3. An encoder position calibration mechanism as defined in claim 1, wherein: the rotary rod (204) is elastically connected with the workbench (1) through a spiral spring, a rectangular through groove is formed in the inner surface of the fixed block (202), and the end part of the positioning roller (201) is rotatably connected with a rotating wheel.

4. An encoder position calibration mechanism as defined in claim 1, wherein: the outer cambered surface of the fixed end of the telescopic rod (205) is provided with a circular ring-shaped bulge, and the lower surface of the supporting plate (203) is elastically connected with the telescopic rod (205) through a spring.

5. An encoder position calibration mechanism as defined in claim 1, wherein: the driving gear (207) and the transmission gear (206) are bevel gears, two groups of rotating rods (204) are arranged, and the two groups of rotating rods (204) are symmetrically distributed by taking the central line of the supporting plate (203) as a symmetrical axis.

6. An encoder position calibration mechanism as defined in claim 1, wherein: the positioning device (3) comprises a positioning rod (303), a plurality of groups of rectangular sliding grooves penetrating through are formed in the outer surface of the positioning rod (303), arc-shaped through holes are formed in the end portions of the positioning rod (303), and clamping blocks (302) are connected to the inner surface of the positioning rod (303) in a sliding mode.

7. An encoder position calibration mechanism as defined in claim 6, wherein: the end part of the clamping block (302) is fixedly connected with a linkage plate (304), the outer surface of the linkage plate (304) is slidably connected with a positioning rod (303), the linkage plate (304) is provided with two groups, and the two groups of linkage plates (304) are symmetrically distributed by taking the central line of the positioning rod (303) as a symmetrical axis.
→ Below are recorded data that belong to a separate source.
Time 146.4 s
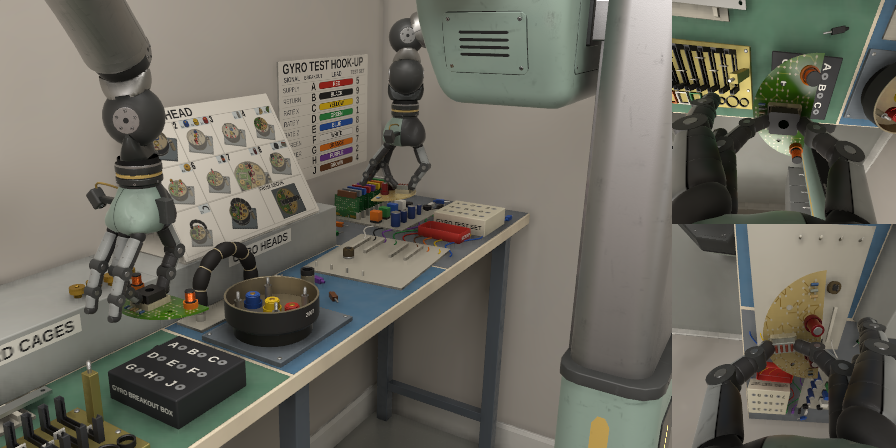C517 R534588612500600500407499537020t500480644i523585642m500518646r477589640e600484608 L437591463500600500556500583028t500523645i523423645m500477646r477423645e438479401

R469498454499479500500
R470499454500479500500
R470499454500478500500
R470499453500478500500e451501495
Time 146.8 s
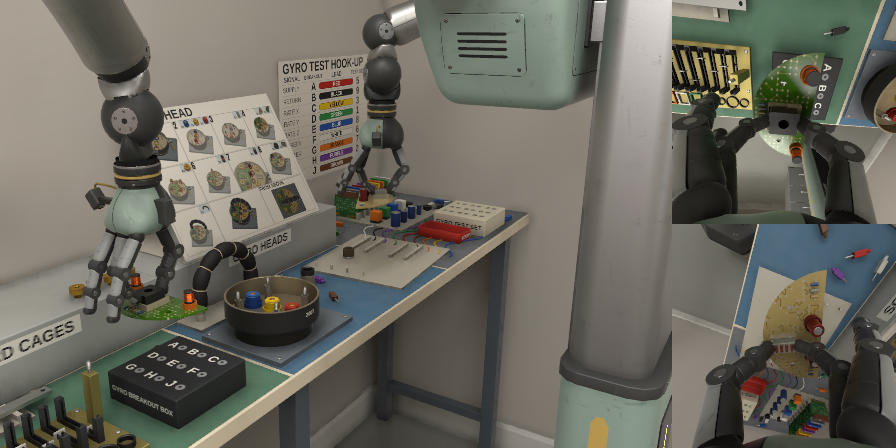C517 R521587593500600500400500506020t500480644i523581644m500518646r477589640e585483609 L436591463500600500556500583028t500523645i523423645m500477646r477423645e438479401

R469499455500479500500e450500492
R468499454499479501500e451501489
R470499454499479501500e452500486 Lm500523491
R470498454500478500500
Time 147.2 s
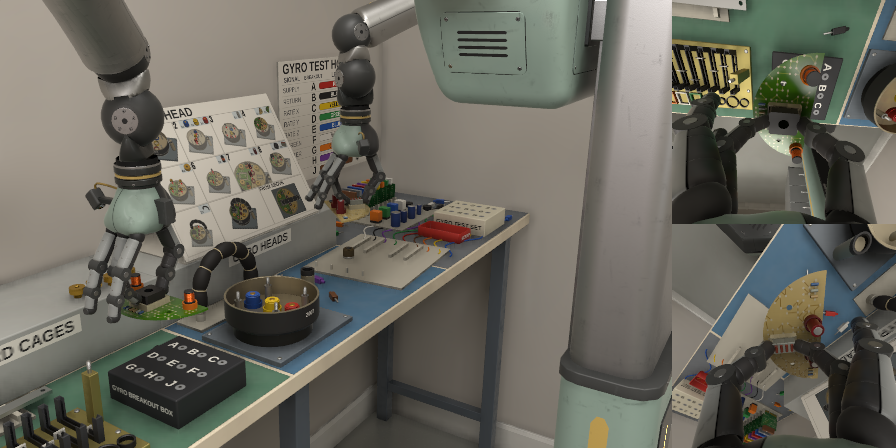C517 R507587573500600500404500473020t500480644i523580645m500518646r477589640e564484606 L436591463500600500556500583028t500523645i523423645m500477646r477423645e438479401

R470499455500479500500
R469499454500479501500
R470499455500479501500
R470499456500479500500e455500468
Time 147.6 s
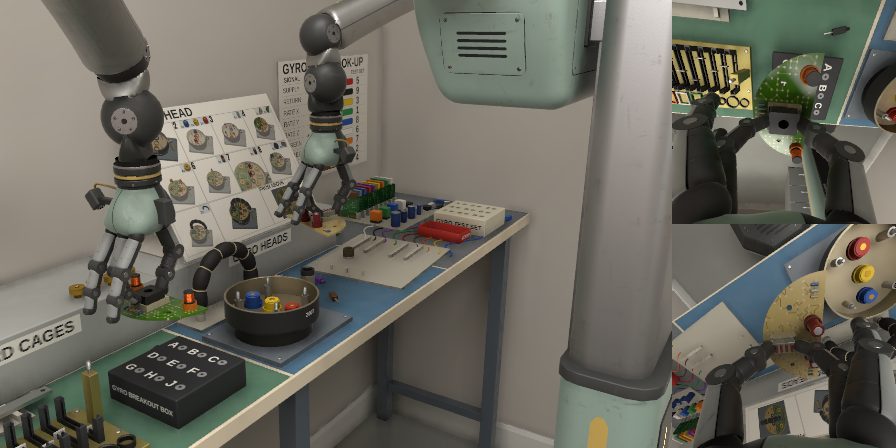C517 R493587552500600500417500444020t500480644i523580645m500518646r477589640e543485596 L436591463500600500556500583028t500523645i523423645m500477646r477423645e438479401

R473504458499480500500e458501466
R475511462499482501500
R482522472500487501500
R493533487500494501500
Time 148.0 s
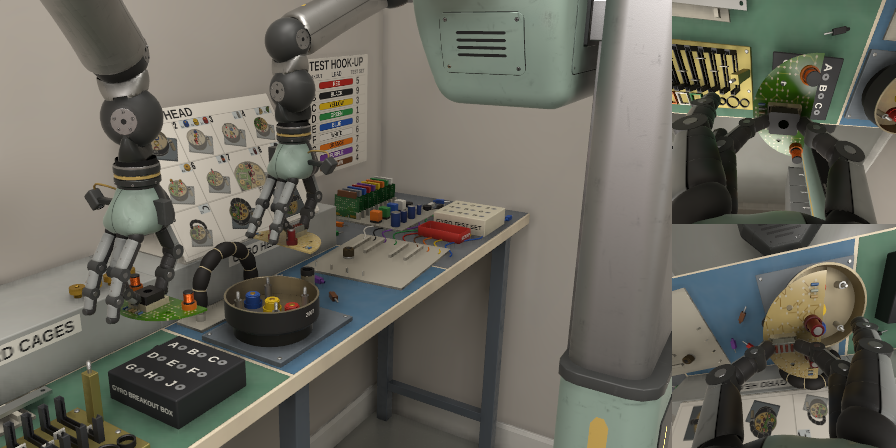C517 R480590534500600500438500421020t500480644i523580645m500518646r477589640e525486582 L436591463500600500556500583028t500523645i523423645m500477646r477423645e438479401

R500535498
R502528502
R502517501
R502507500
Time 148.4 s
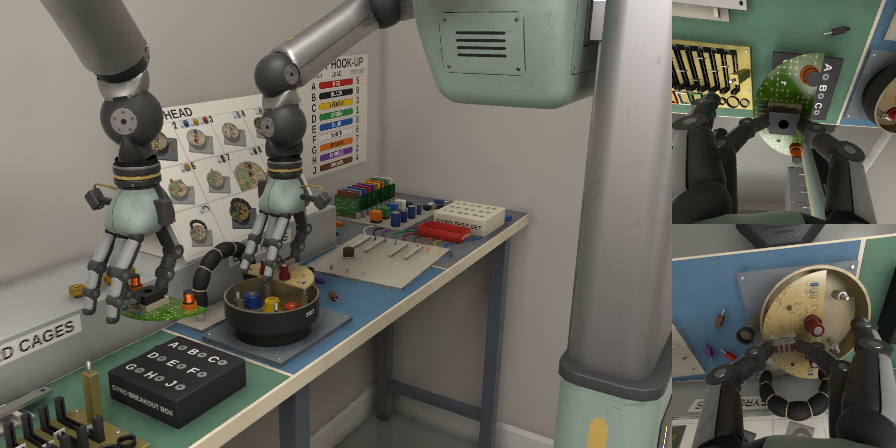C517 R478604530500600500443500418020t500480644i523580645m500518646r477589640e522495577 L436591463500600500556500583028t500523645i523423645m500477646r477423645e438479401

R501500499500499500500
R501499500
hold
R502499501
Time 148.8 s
8. An encoder position calibration mechanism as defined in claim 7, wherein: the two groups of linkage plates (304) are elastically connected through springs, a button (301) is slidably connected to the inner surface of the positioning rod (303), a circular truncated cone-shaped groove is formed in the inner surface of the button (301), and a rubber pad (305) is fixedly connected to the end part of the positioning rod (303).